Worm bait?
Jeff Kinz
jkinz at kinz.org
Wed Aug 20 10:26:38 EDT 2003
On Wed, Aug 20, 2003 at 10:07:18AM -0400, Derek Martin wrote:
> As is often the case in our society, no one is looking at the real
> problem. Virtually all e-mail viruses/worms target one family of
> programs: Microsoft Outlook. Why is Outlook so aggressively targeted?
> Because it's crap, and because its perveyors have a monopoly,
> engendering rather a lot of hate. If you want to avoid these worms,
> you need only not use Outlook. No other program is so aggressively
> targeted. Similarly, non-email viruses/worms most popularly target
> Microsoft systems. Even with the dramatic increase of the popularity
> of Linux, there just aren't that many Linux viruses/worms out there.
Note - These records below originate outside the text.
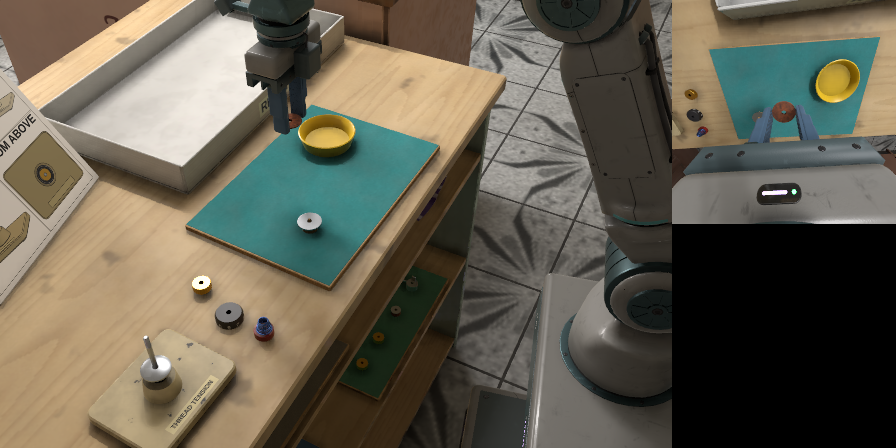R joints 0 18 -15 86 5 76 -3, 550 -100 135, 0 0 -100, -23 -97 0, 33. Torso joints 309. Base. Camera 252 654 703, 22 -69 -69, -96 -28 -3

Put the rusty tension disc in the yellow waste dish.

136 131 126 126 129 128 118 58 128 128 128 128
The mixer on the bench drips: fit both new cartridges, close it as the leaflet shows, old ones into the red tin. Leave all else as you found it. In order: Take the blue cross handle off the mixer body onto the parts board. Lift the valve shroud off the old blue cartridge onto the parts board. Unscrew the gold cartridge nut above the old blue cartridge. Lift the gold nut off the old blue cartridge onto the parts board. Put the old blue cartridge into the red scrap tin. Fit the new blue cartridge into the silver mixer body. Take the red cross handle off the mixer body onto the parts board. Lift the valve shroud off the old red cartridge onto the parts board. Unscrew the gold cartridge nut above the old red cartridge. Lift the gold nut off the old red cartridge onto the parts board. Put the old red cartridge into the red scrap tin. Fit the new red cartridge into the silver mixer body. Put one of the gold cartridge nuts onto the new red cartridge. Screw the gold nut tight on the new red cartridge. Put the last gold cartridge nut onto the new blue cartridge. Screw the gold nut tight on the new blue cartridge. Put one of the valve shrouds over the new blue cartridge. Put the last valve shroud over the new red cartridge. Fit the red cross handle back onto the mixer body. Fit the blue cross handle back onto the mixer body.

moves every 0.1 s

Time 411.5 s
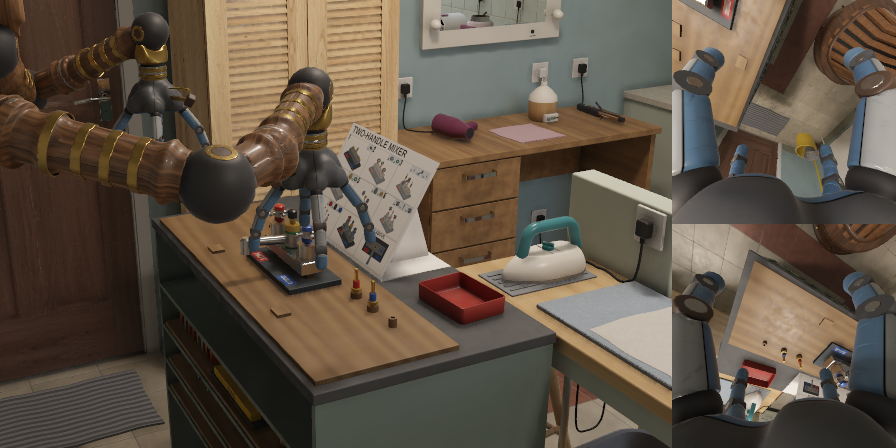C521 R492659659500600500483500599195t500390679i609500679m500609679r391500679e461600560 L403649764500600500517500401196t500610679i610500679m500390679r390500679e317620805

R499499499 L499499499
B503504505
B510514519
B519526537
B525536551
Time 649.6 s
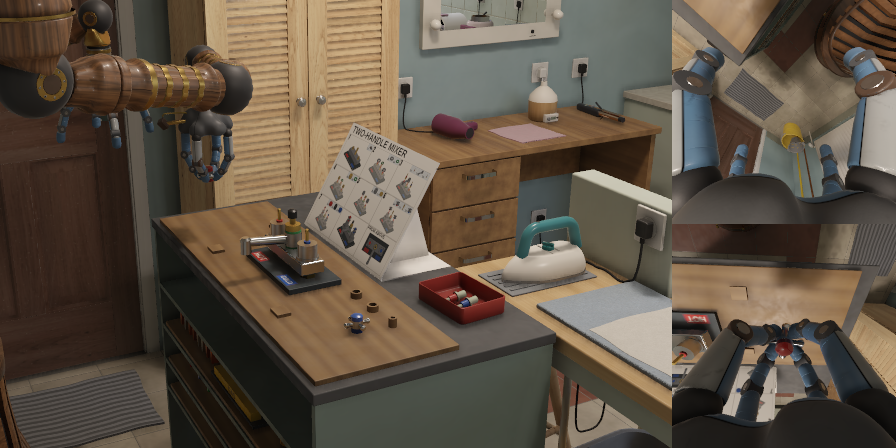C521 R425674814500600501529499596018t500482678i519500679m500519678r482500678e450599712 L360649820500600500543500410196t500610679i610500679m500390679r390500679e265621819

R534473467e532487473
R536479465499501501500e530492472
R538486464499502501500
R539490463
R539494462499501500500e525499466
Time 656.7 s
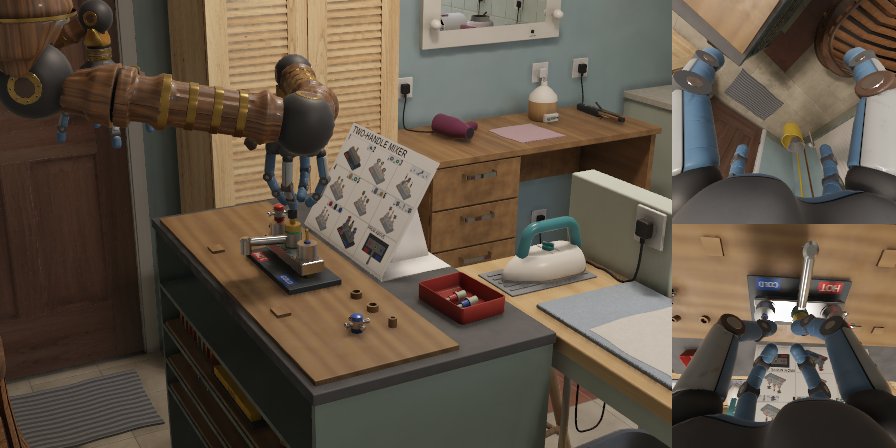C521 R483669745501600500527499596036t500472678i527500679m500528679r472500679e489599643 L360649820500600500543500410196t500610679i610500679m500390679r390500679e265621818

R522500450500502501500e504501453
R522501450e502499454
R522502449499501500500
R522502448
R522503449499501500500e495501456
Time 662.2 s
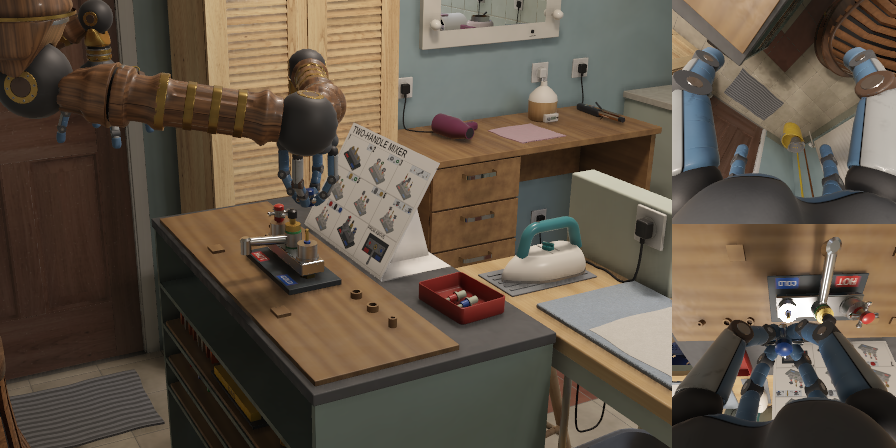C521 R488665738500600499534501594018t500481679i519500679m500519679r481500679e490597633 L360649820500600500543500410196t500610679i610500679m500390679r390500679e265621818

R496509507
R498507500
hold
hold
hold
> So I really don't think it's a simple matter of virus writers
> targeting the most popular platform; I think a lot of it is about
> genuine hatred. But even if it were simple economics, there's no
> better argument for more competition in the market...
>
> Why is no one looking at Outlook? For the same reason Microsoft has a
> monopoly in the first place: people who use it often feel compelled to
> use it, for one reason or another. Rather than admit their choice was
> wrong, they seek more amenable scapegoats.
Plauges, Wars, floods, fire, earthquakes, volcanos and MS-Outlook.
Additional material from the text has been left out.